When `JSON_DIAGNOSTIC_POSITIONS` is enabled at compile time, the library
tracks byte positions for each value. Error messages then include
`start_position` and `end_position` for the offending value:

```cpp
#define JSON_DIAGNOSTICS 1
#define JSON_DIAGNOSTIC_POSITIONS 1
```

## Parser Callback Events

The parser callback receives events defined by `parse_event_t`:

```cpp
enum class parse_event_t : std::uint8_t
{
    object_start,   // '{' read
    object_end,     // '}' read
    array_start,    // '[' read
    array_end,      // ']' read
    key,            // object key read
    value           // value read
};
```

Callback invocation points in the parser:
1. `object_start` — after `{` is consumed, before any key
2. `key` — after a key string is consumed, `parsed` = the key string
3. `value` — after any value is fully parsed, `parsed` = the value
4. `object_end` — after `}` is consumed, `parsed` = the complete object
5. `array_start` — after `[` is consumed, before any element
6. `array_end` — after `]` is consumed, `parsed` = the complete array

### Callback Return Value

- `true` → keep the value
- `false` → discard (replace with `discarded`)

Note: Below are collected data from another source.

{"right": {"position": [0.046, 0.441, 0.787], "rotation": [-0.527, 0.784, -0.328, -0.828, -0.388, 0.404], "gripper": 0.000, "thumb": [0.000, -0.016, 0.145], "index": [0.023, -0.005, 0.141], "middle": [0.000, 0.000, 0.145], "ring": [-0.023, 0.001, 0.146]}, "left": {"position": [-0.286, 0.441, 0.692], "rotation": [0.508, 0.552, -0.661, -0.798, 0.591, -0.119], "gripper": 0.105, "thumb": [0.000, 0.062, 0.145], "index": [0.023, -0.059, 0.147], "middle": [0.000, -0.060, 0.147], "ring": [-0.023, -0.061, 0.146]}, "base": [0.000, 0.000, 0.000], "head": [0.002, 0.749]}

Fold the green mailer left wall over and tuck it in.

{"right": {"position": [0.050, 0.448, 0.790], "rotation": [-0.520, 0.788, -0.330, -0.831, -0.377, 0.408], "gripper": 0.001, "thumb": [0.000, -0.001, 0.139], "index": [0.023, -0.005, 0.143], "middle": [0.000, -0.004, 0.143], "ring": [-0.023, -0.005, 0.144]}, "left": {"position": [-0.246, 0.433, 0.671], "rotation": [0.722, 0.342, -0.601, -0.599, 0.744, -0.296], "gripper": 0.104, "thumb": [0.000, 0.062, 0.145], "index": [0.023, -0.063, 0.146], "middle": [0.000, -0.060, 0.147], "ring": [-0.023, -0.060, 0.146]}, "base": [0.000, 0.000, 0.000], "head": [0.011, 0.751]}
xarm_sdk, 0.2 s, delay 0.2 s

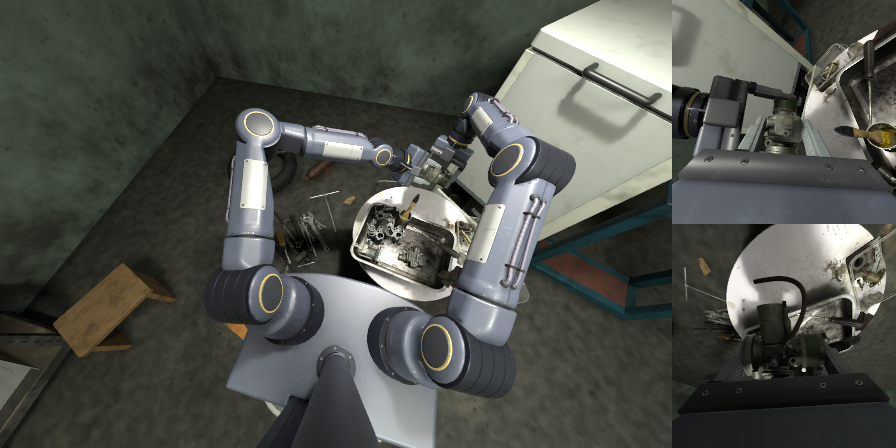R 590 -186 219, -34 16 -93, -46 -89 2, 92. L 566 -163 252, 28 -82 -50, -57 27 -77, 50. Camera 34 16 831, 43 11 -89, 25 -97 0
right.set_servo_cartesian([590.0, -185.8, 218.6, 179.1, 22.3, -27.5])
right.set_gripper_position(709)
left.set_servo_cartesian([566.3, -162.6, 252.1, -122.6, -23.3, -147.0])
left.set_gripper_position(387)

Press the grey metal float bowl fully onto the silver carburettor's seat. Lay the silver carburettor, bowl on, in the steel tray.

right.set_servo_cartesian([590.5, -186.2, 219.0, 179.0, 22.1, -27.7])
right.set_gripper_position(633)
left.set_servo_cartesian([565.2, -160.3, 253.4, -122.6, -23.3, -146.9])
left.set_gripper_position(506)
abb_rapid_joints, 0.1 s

For container events (`object_start`, `array_start`), returning `false`
skips the **entire** container and all its contents.

## Performance Characteristics

| Stage | Complexity | Dominant Cost |
|---|---|---|
| Input adapter | O(n) | Single pass over input |
| Lexer | O(n) | Character-by-character scan, string copy |
| Parser | O(n) | Recursive descent, SAX event dispatch |
| DOM construction | O(n) | Memory allocation for containers |

The overall parsing complexity is O(n) in the input size. Memory usage is
proportional to the nesting depth (parser stack) plus the size of the
resulting DOM (heap allocations for strings, arrays, objects).

For large inputs where the full DOM is not needed, using the SAX interface
directly avoids DOM construction overhead entirely.